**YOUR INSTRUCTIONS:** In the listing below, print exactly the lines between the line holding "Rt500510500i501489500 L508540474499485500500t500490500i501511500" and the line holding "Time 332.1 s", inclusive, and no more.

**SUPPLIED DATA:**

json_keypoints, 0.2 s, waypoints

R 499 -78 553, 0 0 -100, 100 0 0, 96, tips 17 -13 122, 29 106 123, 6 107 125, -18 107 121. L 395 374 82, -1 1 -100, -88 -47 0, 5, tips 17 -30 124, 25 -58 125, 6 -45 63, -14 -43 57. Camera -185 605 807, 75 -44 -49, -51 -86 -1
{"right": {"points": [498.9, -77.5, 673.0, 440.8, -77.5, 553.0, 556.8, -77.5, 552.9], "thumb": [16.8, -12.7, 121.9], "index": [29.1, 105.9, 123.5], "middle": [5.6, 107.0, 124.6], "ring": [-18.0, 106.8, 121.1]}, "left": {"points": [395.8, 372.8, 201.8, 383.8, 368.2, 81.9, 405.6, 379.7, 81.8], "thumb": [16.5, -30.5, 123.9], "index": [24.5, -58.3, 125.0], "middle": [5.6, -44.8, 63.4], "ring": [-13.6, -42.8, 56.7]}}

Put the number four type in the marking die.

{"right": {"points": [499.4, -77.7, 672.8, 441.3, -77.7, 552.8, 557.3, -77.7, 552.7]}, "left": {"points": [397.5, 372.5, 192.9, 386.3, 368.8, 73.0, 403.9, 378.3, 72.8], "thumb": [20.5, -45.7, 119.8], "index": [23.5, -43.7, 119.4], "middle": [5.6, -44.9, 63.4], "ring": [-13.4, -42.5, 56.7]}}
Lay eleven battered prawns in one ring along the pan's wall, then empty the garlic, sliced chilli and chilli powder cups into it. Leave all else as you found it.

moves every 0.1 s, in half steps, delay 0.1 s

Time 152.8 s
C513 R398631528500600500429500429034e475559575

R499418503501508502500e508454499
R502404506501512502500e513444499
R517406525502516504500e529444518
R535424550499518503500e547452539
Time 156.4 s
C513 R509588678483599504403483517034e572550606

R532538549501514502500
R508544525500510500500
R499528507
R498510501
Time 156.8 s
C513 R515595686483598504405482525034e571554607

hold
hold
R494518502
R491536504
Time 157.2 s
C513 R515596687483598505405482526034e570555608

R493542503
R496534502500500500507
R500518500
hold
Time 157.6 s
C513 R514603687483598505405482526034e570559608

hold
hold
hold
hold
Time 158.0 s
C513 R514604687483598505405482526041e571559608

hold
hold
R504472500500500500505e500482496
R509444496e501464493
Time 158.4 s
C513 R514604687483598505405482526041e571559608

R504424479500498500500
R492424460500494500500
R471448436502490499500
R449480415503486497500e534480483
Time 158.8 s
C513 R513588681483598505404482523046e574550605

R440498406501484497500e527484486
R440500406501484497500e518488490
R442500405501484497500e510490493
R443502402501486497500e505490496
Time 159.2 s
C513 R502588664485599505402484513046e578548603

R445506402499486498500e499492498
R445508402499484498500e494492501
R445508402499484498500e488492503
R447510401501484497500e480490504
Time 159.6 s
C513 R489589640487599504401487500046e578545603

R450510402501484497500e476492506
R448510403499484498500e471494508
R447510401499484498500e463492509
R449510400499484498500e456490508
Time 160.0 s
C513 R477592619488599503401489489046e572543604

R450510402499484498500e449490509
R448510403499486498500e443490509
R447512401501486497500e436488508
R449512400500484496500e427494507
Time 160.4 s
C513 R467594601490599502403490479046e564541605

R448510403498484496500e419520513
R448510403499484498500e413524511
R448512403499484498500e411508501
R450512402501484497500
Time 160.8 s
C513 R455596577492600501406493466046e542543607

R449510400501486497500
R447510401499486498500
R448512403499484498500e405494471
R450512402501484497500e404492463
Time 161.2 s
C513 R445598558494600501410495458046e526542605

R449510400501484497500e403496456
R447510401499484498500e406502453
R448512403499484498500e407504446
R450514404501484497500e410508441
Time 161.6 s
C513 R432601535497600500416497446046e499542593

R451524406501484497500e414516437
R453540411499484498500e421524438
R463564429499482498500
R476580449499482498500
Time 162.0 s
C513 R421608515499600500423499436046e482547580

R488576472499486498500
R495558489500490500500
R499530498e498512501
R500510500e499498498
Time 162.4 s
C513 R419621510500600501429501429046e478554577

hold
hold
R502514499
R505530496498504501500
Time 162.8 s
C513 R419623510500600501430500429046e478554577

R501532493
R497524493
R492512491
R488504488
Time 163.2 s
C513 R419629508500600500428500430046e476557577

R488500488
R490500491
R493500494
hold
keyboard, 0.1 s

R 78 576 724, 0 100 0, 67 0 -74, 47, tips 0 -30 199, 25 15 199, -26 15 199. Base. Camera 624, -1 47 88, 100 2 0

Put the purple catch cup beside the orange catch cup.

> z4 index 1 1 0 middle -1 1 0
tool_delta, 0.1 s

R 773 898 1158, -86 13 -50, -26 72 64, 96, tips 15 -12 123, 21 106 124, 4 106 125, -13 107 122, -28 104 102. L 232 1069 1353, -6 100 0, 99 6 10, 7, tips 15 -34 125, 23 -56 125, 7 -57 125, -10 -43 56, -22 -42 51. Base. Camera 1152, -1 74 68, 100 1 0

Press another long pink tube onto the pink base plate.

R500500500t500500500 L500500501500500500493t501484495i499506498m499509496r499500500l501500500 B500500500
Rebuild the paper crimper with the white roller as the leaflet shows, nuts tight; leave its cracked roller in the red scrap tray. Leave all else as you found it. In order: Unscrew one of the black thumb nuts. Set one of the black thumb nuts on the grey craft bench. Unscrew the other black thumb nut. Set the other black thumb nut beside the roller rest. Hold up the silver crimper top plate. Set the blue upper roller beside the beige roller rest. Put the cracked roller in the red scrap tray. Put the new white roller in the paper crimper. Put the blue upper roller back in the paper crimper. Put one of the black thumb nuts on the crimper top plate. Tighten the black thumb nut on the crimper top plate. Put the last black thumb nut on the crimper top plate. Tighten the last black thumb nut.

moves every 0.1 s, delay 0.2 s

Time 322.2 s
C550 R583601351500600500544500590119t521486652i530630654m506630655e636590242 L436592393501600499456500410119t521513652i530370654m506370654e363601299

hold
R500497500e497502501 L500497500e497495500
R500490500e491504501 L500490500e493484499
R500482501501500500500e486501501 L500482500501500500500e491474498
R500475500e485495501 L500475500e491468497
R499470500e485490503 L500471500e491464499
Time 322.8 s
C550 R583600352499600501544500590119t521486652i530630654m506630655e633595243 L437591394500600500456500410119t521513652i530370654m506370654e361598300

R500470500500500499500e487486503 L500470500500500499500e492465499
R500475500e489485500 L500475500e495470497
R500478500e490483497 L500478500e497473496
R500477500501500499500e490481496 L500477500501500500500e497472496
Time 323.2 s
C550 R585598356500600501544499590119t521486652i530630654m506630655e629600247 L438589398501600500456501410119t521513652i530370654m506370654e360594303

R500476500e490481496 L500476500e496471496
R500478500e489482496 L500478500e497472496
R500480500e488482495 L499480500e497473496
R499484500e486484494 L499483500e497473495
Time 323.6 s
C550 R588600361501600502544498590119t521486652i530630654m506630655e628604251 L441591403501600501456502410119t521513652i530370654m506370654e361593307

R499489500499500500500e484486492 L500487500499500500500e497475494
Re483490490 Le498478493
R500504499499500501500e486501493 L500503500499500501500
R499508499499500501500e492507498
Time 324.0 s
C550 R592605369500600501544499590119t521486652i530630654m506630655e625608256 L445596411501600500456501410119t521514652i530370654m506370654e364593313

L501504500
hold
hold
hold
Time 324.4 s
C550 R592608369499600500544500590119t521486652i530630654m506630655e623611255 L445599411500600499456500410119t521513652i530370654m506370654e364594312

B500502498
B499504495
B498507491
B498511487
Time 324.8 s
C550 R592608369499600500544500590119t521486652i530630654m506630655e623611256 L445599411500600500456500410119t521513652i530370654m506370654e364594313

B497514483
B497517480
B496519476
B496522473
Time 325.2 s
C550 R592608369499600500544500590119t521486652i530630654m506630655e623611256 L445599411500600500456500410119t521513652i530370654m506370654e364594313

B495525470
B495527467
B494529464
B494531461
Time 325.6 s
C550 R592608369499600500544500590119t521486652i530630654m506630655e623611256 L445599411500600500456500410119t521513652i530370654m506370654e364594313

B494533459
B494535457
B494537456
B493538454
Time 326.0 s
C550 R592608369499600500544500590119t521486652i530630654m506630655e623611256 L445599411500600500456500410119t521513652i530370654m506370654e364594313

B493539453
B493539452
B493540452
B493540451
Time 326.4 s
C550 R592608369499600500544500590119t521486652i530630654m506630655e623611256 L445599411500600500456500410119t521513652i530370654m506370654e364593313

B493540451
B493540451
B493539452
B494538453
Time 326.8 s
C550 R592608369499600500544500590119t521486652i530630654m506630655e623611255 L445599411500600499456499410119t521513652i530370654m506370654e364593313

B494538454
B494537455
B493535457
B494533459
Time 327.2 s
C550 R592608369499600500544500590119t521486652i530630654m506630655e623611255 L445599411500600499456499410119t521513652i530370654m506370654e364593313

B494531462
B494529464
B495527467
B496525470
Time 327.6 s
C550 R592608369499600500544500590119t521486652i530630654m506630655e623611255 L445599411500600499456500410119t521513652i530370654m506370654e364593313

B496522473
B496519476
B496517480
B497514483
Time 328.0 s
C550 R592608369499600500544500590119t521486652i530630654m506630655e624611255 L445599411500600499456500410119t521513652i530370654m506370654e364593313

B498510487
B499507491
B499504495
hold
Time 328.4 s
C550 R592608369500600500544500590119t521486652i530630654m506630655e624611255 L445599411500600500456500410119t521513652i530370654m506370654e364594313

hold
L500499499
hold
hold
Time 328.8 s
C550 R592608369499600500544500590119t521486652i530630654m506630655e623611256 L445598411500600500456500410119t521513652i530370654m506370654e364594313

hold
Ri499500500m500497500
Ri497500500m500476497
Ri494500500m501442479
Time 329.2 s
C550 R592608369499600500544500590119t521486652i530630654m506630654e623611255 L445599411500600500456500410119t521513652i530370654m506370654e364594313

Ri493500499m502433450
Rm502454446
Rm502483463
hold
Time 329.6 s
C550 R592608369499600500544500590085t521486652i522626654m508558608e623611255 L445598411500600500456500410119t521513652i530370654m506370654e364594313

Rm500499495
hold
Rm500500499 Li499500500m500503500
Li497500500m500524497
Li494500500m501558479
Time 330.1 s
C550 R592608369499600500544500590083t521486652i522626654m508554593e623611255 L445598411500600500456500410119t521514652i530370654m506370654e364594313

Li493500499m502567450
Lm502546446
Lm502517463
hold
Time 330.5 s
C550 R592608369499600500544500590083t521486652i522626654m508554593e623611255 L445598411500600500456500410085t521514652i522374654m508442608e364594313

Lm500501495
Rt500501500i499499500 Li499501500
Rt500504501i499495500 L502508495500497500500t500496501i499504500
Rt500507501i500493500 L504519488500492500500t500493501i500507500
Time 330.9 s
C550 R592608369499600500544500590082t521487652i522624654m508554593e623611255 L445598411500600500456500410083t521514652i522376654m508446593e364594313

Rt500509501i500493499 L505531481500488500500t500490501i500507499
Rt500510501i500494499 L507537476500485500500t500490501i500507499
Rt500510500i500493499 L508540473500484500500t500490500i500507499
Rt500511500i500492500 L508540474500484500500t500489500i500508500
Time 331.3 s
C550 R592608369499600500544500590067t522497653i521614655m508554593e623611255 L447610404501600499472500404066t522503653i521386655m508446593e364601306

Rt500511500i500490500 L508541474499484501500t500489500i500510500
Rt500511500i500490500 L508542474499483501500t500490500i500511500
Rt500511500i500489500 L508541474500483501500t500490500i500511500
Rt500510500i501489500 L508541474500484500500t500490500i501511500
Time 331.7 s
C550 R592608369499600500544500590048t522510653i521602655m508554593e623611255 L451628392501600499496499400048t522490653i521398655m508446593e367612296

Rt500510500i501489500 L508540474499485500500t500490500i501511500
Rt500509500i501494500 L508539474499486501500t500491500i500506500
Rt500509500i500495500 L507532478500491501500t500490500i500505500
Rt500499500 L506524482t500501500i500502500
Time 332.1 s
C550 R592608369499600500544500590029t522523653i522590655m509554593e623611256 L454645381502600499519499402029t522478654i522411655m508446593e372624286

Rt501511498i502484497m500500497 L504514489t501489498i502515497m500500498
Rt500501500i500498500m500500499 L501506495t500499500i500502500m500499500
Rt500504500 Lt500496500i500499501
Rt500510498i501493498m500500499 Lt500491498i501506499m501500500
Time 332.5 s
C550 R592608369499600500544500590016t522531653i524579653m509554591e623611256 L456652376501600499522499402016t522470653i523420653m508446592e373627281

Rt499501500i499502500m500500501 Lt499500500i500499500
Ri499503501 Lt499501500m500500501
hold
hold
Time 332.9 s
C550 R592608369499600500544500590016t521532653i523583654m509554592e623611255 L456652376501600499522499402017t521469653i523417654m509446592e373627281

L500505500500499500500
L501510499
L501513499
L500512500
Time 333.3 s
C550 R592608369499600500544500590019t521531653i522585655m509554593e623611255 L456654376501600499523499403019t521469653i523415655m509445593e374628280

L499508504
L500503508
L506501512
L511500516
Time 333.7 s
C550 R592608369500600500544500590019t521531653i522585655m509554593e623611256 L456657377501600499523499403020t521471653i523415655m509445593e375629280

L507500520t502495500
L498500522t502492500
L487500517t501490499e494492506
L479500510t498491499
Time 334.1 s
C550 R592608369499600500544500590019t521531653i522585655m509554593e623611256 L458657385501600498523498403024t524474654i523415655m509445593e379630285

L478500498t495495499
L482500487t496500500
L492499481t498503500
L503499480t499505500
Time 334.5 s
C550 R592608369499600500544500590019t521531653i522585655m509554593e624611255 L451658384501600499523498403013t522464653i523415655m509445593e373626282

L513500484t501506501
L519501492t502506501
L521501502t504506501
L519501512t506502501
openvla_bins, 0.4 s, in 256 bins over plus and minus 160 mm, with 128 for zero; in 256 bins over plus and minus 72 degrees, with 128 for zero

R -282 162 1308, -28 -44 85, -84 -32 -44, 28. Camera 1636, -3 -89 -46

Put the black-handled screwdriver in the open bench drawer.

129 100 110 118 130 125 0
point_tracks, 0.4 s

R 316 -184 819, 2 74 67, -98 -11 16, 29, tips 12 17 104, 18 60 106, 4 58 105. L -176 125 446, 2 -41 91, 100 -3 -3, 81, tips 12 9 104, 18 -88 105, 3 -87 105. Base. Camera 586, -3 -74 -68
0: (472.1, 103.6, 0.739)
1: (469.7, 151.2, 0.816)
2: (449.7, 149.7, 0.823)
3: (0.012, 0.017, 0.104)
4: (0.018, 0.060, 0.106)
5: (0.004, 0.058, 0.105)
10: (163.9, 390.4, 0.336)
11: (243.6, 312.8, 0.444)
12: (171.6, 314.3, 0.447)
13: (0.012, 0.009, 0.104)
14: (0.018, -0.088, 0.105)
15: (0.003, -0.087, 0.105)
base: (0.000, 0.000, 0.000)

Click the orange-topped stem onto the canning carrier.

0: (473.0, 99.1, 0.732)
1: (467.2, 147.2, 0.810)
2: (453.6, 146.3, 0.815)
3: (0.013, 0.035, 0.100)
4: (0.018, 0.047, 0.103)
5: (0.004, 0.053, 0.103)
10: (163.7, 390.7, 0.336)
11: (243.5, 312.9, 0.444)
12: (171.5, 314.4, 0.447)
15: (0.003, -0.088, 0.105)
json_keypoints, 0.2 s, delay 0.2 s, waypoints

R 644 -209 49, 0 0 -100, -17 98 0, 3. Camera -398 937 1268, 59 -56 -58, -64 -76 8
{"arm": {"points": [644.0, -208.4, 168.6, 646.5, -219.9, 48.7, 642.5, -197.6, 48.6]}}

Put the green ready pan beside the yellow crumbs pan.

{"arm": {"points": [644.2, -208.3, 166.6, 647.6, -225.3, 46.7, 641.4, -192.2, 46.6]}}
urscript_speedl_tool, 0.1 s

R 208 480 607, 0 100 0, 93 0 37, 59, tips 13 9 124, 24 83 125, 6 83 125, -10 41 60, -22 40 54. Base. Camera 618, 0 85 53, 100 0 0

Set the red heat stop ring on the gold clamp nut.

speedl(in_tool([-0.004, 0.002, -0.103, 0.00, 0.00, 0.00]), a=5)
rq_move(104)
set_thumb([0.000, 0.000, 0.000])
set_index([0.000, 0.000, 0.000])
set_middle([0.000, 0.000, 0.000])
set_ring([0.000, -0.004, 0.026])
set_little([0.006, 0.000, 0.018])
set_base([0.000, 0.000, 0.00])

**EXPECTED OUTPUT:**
Rt500510500i501489500 L508540474499485500500t500490500i501511500
Rt500509500i501494500 L508539474499486501500t500491500i500506500
Rt500509500i500495500 L507532478500491501500t500490500i500505500
Rt500499500 L506524482t500501500i500502500
Time 332.1 s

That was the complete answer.